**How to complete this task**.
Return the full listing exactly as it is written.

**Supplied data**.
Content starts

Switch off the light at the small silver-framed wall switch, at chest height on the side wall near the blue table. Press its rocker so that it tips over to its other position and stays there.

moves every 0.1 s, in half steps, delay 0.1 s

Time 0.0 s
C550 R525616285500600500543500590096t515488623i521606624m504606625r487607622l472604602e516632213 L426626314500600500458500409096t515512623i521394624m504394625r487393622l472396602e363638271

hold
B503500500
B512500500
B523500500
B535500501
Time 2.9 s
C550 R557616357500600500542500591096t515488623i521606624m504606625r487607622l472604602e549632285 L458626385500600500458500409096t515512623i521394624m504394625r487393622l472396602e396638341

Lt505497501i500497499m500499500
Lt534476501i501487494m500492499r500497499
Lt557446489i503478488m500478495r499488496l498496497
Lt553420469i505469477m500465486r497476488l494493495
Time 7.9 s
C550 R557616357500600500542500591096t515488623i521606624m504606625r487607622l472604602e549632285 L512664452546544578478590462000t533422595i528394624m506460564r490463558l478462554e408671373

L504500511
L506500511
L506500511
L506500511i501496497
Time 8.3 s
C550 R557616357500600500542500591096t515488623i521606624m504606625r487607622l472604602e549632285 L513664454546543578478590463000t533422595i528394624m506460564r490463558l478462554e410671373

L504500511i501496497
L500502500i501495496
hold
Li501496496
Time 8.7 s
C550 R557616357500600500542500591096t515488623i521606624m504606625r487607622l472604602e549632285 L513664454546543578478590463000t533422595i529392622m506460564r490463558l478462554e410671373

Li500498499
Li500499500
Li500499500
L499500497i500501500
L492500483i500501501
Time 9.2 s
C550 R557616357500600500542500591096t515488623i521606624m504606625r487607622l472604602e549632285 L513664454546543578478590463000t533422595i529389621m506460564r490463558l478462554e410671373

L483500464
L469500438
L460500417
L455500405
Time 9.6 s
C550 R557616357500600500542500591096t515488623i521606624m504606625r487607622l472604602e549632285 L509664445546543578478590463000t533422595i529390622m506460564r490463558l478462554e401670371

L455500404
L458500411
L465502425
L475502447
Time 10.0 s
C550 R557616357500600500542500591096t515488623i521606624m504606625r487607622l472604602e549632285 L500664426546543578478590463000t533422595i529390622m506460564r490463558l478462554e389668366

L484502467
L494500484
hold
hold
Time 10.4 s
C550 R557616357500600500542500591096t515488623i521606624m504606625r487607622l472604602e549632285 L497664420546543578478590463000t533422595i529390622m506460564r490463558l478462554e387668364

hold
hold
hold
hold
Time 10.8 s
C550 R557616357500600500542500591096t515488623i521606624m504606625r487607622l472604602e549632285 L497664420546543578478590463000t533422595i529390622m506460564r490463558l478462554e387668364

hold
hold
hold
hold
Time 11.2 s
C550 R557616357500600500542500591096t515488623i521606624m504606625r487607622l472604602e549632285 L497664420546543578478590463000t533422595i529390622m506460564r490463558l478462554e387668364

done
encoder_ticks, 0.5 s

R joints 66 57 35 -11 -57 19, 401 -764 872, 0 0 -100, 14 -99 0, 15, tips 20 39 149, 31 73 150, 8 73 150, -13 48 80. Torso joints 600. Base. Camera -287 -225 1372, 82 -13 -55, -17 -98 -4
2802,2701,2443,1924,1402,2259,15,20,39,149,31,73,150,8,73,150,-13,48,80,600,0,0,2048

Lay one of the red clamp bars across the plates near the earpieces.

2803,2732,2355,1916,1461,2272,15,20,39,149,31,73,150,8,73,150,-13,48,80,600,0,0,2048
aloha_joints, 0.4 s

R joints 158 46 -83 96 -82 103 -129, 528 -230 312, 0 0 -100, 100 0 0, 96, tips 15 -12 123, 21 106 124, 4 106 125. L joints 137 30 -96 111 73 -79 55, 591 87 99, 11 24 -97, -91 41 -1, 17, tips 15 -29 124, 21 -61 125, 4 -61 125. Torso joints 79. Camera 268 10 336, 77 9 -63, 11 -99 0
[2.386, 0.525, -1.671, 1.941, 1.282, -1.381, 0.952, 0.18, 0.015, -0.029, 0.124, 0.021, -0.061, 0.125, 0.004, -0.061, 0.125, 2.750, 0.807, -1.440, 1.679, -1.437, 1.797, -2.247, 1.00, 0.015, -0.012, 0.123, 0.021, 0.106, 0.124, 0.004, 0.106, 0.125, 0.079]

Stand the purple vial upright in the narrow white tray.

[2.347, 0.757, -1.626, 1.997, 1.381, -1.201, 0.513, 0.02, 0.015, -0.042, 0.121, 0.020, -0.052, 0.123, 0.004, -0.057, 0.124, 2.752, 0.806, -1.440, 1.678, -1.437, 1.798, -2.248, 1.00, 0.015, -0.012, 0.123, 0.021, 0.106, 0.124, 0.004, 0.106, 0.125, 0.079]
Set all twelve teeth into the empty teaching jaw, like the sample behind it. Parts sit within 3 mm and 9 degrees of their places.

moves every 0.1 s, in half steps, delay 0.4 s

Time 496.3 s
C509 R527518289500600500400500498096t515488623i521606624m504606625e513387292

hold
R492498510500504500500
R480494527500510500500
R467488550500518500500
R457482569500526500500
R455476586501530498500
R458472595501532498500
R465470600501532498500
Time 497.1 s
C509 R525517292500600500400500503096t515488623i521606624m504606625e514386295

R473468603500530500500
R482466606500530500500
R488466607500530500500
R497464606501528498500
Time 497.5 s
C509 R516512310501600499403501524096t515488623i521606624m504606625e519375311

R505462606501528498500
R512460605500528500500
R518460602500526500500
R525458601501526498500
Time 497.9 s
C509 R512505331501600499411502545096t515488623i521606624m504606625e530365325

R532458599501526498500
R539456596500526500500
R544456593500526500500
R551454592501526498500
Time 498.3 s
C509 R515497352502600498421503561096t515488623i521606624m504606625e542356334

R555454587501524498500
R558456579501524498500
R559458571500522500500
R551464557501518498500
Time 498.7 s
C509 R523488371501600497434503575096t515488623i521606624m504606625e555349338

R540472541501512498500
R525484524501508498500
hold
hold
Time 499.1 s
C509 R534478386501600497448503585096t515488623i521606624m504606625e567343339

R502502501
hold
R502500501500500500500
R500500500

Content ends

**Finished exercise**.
Switch off the light at the small silver-framed wall switch, at chest height on the side wall near the blue table. Press its rocker so that it tips over to its other position and stays there.

moves every 0.1 s, in half steps, delay 0.1 s

Time 0.0 s
C550 R525616285500600500543500590096t515488623i521606624m504606625r487607622l472604602e516632213 L426626314500600500458500409096t515512623i521394624m504394625r487393622l472396602e363638271

hold
B503500500
B512500500
B523500500
B535500501
Time 2.9 s
C550 R557616357500600500542500591096t515488623i521606624m504606625r487607622l472604602e549632285 L458626385500600500458500409096t515512623i521394624m504394625r487393622l472396602e396638341

Lt505497501i500497499m500499500
Lt534476501i501487494m500492499r500497499
Lt557446489i503478488m500478495r499488496l498496497
Lt553420469i505469477m500465486r497476488l494493495
Time 7.9 s
C550 R557616357500600500542500591096t515488623i521606624m504606625r487607622l472604602e549632285 L512664452546544578478590462000t533422595i528394624m506460564r490463558l478462554e408671373

L504500511
L506500511
L506500511
L506500511i501496497
Time 8.3 s
C550 R557616357500600500542500591096t515488623i521606624m504606625r487607622l472604602e549632285 L513664454546543578478590463000t533422595i528394624m506460564r490463558l478462554e410671373

L504500511i501496497
L500502500i501495496
hold
Li501496496
Time 8.7 s
C550 R557616357500600500542500591096t515488623i521606624m504606625r487607622l472604602e549632285 L513664454546543578478590463000t533422595i529392622m506460564r490463558l478462554e410671373

Li500498499
Li500499500
Li500499500
L499500497i500501500
L492500483i500501501
Time 9.2 s
C550 R557616357500600500542500591096t515488623i521606624m504606625r487607622l472604602e549632285 L513664454546543578478590463000t533422595i529389621m506460564r490463558l478462554e410671373

L483500464
L469500438
L460500417
L455500405
Time 9.6 s
C550 R557616357500600500542500591096t515488623i521606624m504606625r487607622l472604602e549632285 L509664445546543578478590463000t533422595i529390622m506460564r490463558l478462554e401670371

L455500404
L458500411
L465502425
L475502447
Time 10.0 s
C550 R557616357500600500542500591096t515488623i521606624m504606625r487607622l472604602e549632285 L500664426546543578478590463000t533422595i529390622m506460564r490463558l478462554e389668366

L484502467
L494500484
hold
hold
Time 10.4 s
C550 R557616357500600500542500591096t515488623i521606624m504606625r487607622l472604602e549632285 L497664420546543578478590463000t533422595i529390622m506460564r490463558l478462554e387668364

hold
hold
hold
hold
Time 10.8 s
C550 R557616357500600500542500591096t515488623i521606624m504606625r487607622l472604602e549632285 L497664420546543578478590463000t533422595i529390622m506460564r490463558l478462554e387668364

hold
hold
hold
hold
Time 11.2 s
C550 R557616357500600500542500591096t515488623i521606624m504606625r487607622l472604602e549632285 L497664420546543578478590463000t533422595i529390622m506460564r490463558l478462554e387668364

done
encoder_ticks, 0.5 s

R joints 66 57 35 -11 -57 19, 401 -764 872, 0 0 -100, 14 -99 0, 15, tips 20 39 149, 31 73 150, 8 73 150, -13 48 80. Torso joints 600. Base. Camera -287 -225 1372, 82 -13 -55, -17 -98 -4
2802,2701,2443,1924,1402,2259,15,20,39,149,31,73,150,8,73,150,-13,48,80,600,0,0,2048

Lay one of the red clamp bars across the plates near the earpieces.

2803,2732,2355,1916,1461,2272,15,20,39,149,31,73,150,8,73,150,-13,48,80,600,0,0,2048
aloha_joints, 0.4 s

R joints 158 46 -83 96 -82 103 -129, 528 -230 312, 0 0 -100, 100 0 0, 96, tips 15 -12 123, 21 106 124, 4 106 125. L joints 137 30 -96 111 73 -79 55, 591 87 99, 11 24 -97, -91 41 -1, 17, tips 15 -29 124, 21 -61 125, 4 -61 125. Torso joints 79. Camera 268 10 336, 77 9 -63, 11 -99 0
[2.386, 0.525, -1.671, 1.941, 1.282, -1.381, 0.952, 0.18, 0.015, -0.029, 0.124, 0.021, -0.061, 0.125, 0.004, -0.061, 0.125, 2.750, 0.807, -1.440, 1.679, -1.437, 1.797, -2.247, 1.00, 0.015, -0.012, 0.123, 0.021, 0.106, 0.124, 0.004, 0.106, 0.125, 0.079]

Stand the purple vial upright in the narrow white tray.

[2.347, 0.757, -1.626, 1.997, 1.381, -1.201, 0.513, 0.02, 0.015, -0.042, 0.121, 0.020, -0.052, 0.123, 0.004, -0.057, 0.124, 2.752, 0.806, -1.440, 1.678, -1.437, 1.798, -2.248, 1.00, 0.015, -0.012, 0.123, 0.021, 0.106, 0.124, 0.004, 0.106, 0.125, 0.079]
Set all twelve teeth into the empty teaching jaw, like the sample behind it. Parts sit within 3 mm and 9 degrees of their places.

moves every 0.1 s, in half steps, delay 0.4 s

Time 496.3 s
C509 R527518289500600500400500498096t515488623i521606624m504606625e513387292

hold
R492498510500504500500
R480494527500510500500
R467488550500518500500
R457482569500526500500
R455476586501530498500
R458472595501532498500
R465470600501532498500
Time 497.1 s
C509 R525517292500600500400500503096t515488623i521606624m504606625e514386295

R473468603500530500500
R482466606500530500500
R488466607500530500500
R497464606501528498500
Time 497.5 s
C509 R516512310501600499403501524096t515488623i521606624m504606625e519375311

R505462606501528498500
R512460605500528500500
R518460602500526500500
R525458601501526498500
Time 497.9 s
C509 R512505331501600499411502545096t515488623i521606624m504606625e530365325

R532458599501526498500
R539456596500526500500
R544456593500526500500
R551454592501526498500
Time 498.3 s
C509 R515497352502600498421503561096t515488623i521606624m504606625e542356334

R555454587501524498500
R558456579501524498500
R559458571500522500500
R551464557501518498500
Time 498.7 s
C509 R523488371501600497434503575096t515488623i521606624m504606625e555349338

R540472541501512498500
R525484524501508498500
hold
hold
Time 499.1 s
C509 R534478386501600497448503585096t515488623i521606624m504606625e567343339

R502502501
hold
R502500501500500500500
R500500500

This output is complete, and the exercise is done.